Now, three years later, I’m crawling under my house trying to find the reason my picture is all wavy. As I follow the wiring, I notice this written on it: “Low voltage computer cable.” Low voltage computer cable? It was supposed to be component video cable, the stuff in the picture above. That’s all I needed.
LifeStyle Technologies used cheap stuff to save a couple of bucks. Now that I have to replace it, I see that 100 feet of what I need is only $73.00. I paid exactly 10 times that for the wiring. So what could they have saved by ripping me off with cheap cable, $20? 2.7% of what I paid them for the TV wiring alone?
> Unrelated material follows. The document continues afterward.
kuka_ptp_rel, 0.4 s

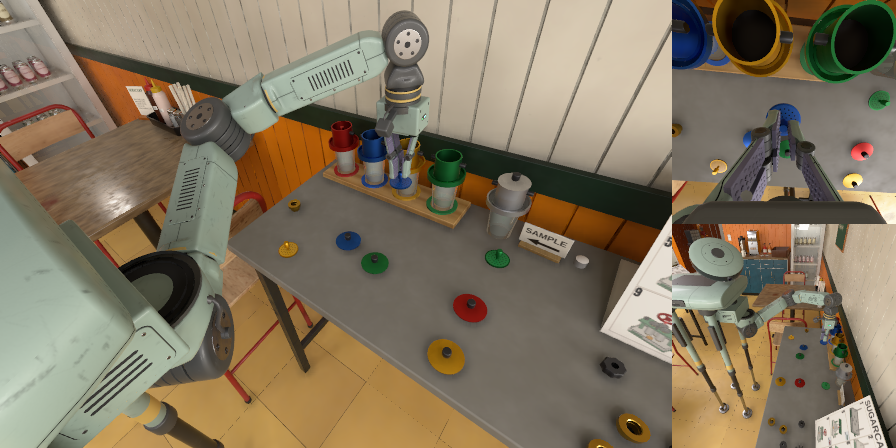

Guess what? LifeStyle Technologies went from one of the hottest companies around 4 years ago to being out of business today. I guess that’s because the cut corners.

The BEST marketing strategy is word of mouth. Apparently, enough people spoke badly about LifeStyle’s practices to chase them out of business. I’ll be crawling under my house this weekend to wall-fish replacement cables.